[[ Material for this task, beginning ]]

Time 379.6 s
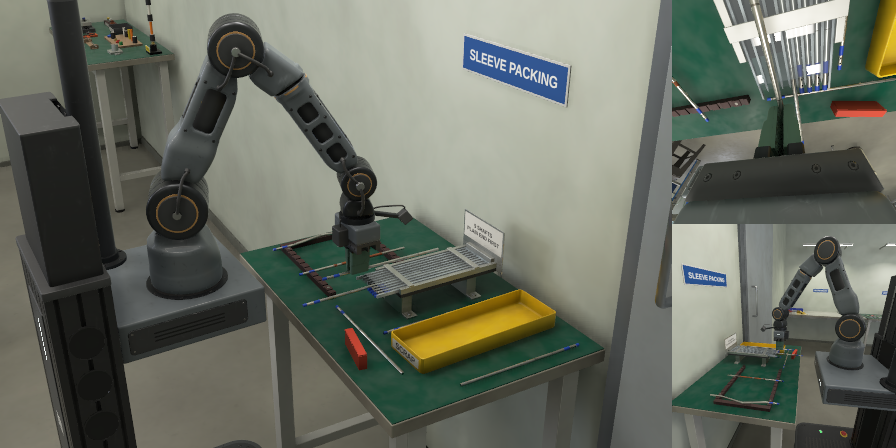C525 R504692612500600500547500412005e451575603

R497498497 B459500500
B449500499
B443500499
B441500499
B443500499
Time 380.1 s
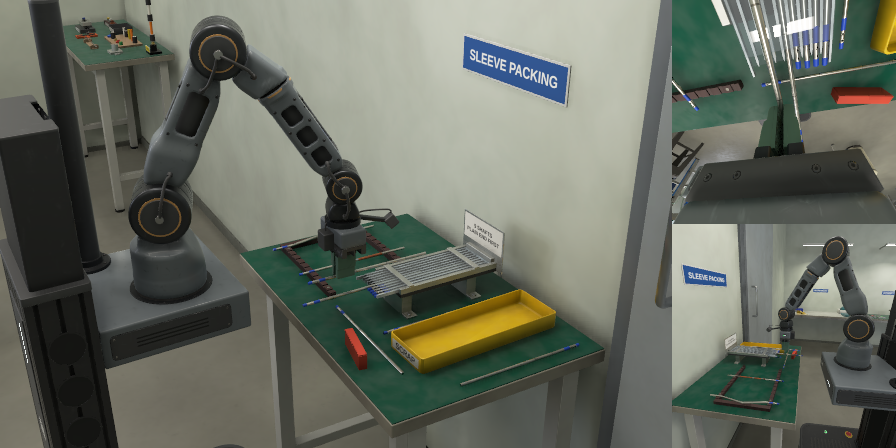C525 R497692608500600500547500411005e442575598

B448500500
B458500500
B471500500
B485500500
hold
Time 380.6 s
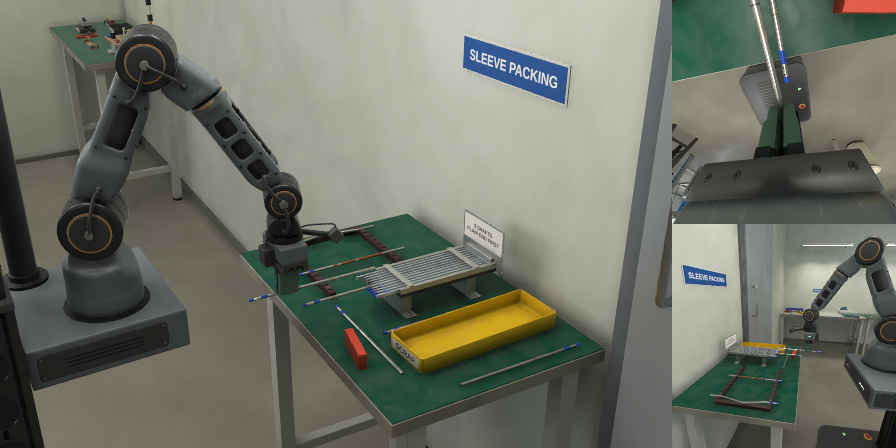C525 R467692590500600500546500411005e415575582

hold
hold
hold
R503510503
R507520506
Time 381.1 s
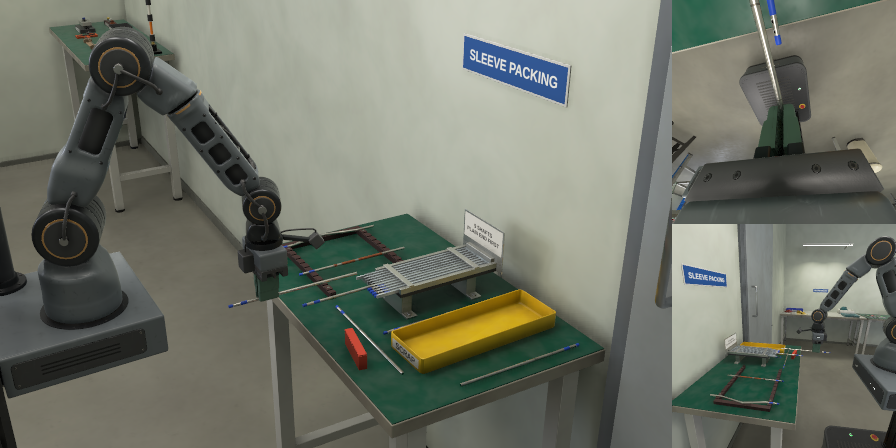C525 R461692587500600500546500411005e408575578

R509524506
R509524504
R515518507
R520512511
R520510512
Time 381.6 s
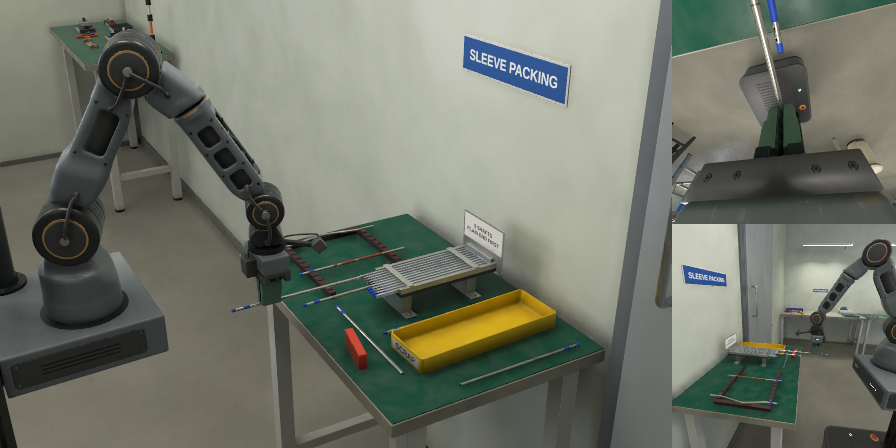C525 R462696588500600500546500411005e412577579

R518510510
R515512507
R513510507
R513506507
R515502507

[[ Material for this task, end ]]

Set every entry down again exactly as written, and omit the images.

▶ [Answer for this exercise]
Time 379.6 s
C525 R504692612500600500547500412005e451575603

R497498497 B459500500
B449500499
B443500499
B441500499
B443500499
Time 380.1 s
C525 R497692608500600500547500411005e442575598

B448500500
B458500500
B471500500
B485500500
hold
Time 380.6 s
C525 R467692590500600500546500411005e415575582

hold
hold
hold
R503510503
R507520506
Time 381.1 s
C525 R461692587500600500546500411005e408575578

R509524506
R509524504
R515518507
R520512511
R520510512
Time 381.6 s
C525 R462696588500600500546500411005e412577579

R518510510
R515512507
R513510507
R513506507
R515502507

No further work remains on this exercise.